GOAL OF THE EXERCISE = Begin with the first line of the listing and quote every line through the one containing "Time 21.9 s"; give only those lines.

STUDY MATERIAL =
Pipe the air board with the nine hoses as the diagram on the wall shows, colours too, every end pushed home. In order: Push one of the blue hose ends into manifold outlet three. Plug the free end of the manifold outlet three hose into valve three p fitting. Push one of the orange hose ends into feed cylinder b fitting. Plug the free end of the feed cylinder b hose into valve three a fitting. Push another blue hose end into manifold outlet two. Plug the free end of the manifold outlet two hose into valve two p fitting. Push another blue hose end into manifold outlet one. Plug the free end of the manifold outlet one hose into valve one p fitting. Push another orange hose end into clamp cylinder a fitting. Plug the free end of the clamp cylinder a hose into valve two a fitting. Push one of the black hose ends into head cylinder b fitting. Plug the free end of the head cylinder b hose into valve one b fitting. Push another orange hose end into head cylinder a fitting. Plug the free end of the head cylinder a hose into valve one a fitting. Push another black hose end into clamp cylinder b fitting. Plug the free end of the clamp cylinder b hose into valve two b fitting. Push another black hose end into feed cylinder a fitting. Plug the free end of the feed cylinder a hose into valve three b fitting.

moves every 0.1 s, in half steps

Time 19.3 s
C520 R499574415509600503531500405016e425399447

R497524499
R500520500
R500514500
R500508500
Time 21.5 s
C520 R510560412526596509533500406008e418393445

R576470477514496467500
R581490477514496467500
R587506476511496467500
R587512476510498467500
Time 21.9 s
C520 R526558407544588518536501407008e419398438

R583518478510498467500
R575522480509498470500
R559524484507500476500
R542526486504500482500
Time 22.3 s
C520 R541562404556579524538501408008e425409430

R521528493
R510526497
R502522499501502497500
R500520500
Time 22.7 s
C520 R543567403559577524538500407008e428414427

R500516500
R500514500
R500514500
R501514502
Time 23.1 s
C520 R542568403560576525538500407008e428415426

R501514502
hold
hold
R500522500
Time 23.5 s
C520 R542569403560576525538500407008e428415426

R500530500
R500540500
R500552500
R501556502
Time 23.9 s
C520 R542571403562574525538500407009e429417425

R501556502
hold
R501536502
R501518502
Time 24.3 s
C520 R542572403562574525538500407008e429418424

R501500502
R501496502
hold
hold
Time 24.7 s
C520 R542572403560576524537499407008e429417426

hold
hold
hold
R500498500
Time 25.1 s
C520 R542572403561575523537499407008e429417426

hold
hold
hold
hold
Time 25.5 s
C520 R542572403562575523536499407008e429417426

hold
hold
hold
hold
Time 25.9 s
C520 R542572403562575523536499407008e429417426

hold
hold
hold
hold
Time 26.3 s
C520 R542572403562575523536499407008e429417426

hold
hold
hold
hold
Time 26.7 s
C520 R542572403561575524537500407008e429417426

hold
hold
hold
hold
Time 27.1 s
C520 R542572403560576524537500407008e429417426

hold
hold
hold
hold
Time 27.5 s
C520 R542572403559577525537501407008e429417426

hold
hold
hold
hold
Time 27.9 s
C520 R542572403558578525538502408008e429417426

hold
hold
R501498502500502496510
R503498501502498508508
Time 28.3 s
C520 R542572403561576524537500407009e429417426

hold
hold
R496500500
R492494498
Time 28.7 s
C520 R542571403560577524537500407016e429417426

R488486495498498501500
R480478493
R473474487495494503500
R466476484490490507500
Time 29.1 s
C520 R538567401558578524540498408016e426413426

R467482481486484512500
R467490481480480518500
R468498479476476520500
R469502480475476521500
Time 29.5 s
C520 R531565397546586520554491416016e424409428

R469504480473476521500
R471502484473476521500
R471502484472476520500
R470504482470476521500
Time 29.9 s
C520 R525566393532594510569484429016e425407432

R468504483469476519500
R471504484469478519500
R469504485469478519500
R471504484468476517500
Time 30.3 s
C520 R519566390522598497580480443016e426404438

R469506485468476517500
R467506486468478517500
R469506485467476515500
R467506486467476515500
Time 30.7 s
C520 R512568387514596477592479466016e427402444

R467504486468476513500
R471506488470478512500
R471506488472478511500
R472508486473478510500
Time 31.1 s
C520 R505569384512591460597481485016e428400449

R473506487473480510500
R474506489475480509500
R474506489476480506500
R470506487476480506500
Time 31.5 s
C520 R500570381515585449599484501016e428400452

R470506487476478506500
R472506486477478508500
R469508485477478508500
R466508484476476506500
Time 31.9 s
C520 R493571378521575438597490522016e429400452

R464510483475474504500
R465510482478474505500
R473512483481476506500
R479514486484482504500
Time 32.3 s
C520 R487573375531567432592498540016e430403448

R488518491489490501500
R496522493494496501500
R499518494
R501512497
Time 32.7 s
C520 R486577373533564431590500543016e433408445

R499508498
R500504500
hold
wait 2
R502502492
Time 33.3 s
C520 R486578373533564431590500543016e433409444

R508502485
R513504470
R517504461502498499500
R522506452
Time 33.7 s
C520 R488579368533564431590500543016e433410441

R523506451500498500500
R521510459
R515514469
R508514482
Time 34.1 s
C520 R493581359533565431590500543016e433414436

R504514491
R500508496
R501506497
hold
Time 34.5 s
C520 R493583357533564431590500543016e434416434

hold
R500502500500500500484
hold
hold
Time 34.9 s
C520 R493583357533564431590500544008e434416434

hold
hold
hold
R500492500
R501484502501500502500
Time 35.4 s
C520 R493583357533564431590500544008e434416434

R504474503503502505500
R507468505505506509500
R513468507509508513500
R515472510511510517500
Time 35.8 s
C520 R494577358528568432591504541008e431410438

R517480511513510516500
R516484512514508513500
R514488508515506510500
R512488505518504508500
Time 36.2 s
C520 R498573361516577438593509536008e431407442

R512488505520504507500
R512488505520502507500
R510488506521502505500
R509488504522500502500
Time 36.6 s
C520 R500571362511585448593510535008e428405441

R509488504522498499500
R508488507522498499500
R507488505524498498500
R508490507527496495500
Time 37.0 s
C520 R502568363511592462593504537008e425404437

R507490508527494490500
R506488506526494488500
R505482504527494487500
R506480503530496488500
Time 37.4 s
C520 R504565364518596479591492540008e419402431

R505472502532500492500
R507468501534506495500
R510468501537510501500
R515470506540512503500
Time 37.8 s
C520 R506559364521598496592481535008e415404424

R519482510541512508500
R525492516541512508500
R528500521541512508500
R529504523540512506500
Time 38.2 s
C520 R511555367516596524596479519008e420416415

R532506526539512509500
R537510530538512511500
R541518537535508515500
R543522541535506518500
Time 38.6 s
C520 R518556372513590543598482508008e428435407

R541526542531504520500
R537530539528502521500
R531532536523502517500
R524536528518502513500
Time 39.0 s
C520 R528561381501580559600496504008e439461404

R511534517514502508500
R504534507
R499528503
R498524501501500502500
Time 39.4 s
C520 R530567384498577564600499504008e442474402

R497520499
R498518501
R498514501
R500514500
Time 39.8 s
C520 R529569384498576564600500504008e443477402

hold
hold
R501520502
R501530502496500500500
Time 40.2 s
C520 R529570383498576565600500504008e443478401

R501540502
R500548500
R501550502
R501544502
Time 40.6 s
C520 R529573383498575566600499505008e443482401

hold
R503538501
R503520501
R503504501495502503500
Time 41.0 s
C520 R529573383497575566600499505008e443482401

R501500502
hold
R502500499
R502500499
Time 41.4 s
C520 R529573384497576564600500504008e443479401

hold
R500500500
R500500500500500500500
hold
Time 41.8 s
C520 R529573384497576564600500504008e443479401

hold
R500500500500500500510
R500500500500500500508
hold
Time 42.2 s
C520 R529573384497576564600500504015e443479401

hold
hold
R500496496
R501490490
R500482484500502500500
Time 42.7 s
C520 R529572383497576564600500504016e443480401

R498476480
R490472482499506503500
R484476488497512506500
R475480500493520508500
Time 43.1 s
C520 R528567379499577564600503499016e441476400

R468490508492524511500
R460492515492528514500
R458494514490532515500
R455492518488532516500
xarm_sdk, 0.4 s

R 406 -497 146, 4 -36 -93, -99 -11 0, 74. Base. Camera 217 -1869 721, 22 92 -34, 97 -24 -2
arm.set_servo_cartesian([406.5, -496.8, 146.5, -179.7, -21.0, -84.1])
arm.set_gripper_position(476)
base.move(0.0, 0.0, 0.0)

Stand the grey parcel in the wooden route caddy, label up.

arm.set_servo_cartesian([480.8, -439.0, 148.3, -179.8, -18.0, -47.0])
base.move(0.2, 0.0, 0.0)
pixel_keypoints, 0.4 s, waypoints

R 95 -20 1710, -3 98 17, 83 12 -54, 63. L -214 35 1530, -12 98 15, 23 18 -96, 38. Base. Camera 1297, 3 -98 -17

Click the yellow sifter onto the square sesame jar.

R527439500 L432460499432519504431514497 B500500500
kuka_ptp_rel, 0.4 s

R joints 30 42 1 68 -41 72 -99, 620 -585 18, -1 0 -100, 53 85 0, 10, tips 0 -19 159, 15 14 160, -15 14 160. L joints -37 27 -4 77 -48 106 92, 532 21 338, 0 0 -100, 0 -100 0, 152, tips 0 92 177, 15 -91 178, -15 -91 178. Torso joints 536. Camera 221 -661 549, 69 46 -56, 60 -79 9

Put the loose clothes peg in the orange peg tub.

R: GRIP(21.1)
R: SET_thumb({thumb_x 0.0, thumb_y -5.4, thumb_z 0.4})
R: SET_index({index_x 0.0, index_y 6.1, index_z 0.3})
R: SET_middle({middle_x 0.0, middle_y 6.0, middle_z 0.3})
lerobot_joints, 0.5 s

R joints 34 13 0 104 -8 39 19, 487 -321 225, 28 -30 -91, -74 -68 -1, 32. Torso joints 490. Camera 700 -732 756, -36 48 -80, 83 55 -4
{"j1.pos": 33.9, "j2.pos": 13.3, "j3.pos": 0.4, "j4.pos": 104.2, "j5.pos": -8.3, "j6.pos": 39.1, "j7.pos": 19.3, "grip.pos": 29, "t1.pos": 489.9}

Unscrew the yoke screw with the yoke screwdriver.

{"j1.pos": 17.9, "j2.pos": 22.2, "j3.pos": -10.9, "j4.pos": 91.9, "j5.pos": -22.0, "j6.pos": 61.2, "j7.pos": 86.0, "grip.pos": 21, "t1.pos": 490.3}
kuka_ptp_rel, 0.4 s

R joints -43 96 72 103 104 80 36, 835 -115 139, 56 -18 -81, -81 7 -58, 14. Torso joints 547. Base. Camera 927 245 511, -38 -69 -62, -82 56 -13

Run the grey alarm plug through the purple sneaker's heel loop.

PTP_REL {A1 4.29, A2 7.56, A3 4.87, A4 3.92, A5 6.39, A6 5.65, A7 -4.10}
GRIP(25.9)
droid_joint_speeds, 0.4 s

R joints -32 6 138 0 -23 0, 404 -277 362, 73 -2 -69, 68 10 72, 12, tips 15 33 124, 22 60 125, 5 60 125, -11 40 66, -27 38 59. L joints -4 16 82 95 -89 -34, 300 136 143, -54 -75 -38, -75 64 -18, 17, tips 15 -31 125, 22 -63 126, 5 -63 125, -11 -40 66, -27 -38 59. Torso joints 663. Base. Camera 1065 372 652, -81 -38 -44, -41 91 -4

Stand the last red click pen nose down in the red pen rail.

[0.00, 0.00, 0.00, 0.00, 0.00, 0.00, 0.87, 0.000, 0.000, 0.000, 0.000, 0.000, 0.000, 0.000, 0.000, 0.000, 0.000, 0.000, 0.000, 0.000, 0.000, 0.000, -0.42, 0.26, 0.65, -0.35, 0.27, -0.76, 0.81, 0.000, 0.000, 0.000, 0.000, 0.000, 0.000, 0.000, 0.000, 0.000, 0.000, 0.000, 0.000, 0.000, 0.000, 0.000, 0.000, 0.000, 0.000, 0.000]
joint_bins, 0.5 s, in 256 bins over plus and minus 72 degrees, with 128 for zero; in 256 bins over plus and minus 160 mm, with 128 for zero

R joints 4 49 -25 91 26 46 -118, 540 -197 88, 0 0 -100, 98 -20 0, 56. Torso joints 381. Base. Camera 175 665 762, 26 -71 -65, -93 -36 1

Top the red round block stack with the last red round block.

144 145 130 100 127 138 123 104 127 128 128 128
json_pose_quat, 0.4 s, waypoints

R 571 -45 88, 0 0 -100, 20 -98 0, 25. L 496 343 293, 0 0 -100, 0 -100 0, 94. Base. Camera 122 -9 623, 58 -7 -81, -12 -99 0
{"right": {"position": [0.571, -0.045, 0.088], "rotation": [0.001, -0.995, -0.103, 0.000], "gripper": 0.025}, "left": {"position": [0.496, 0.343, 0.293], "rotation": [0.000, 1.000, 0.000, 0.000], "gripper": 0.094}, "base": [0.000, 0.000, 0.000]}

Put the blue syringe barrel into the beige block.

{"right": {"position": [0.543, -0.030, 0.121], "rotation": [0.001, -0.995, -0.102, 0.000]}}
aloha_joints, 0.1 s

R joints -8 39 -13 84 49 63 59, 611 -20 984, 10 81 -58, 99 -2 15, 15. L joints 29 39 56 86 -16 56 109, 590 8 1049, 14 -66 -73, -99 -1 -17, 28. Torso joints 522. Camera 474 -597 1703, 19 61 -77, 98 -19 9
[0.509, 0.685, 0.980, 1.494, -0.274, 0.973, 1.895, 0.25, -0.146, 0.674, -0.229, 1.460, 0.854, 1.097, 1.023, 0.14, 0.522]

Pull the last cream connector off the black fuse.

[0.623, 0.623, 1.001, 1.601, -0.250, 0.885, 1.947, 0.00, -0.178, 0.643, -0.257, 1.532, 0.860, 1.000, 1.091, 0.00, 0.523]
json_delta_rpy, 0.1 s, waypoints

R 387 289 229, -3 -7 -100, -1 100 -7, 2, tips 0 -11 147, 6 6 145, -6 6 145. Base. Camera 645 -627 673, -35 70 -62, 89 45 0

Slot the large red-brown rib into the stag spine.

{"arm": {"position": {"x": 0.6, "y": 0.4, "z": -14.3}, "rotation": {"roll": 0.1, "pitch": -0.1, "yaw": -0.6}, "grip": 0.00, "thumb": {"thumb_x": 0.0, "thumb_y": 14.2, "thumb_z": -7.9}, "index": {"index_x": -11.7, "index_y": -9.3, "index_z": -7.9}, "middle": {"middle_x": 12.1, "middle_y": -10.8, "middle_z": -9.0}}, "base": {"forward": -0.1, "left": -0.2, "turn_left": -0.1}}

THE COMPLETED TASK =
Pipe the air board with the nine hoses as the diagram on the wall shows, colours too, every end pushed home. In order: Push one of the blue hose ends into manifold outlet three. Plug the free end of the manifold outlet three hose into valve three p fitting. Push one of the orange hose ends into feed cylinder b fitting. Plug the free end of the feed cylinder b hose into valve three a fitting. Push another blue hose end into manifold outlet two. Plug the free end of the manifold outlet two hose into valve two p fitting. Push another blue hose end into manifold outlet one. Plug the free end of the manifold outlet one hose into valve one p fitting. Push another orange hose end into clamp cylinder a fitting. Plug the free end of the clamp cylinder a hose into valve two a fitting. Push one of the black hose ends into head cylinder b fitting. Plug the free end of the head cylinder b hose into valve one b fitting. Push another orange hose end into head cylinder a fitting. Plug the free end of the head cylinder a hose into valve one a fitting. Push another black hose end into clamp cylinder b fitting. Plug the free end of the clamp cylinder b hose into valve two b fitting. Push another black hose end into feed cylinder a fitting. Plug the free end of the feed cylinder a hose into valve three b fitting.

moves every 0.1 s, in half steps

Time 19.3 s
C520 R499574415509600503531500405016e425399447

R497524499
R500520500
R500514500
R500508500
Time 21.5 s
C520 R510560412526596509533500406008e418393445

R576470477514496467500
R581490477514496467500
R587506476511496467500
R587512476510498467500
Time 21.9 s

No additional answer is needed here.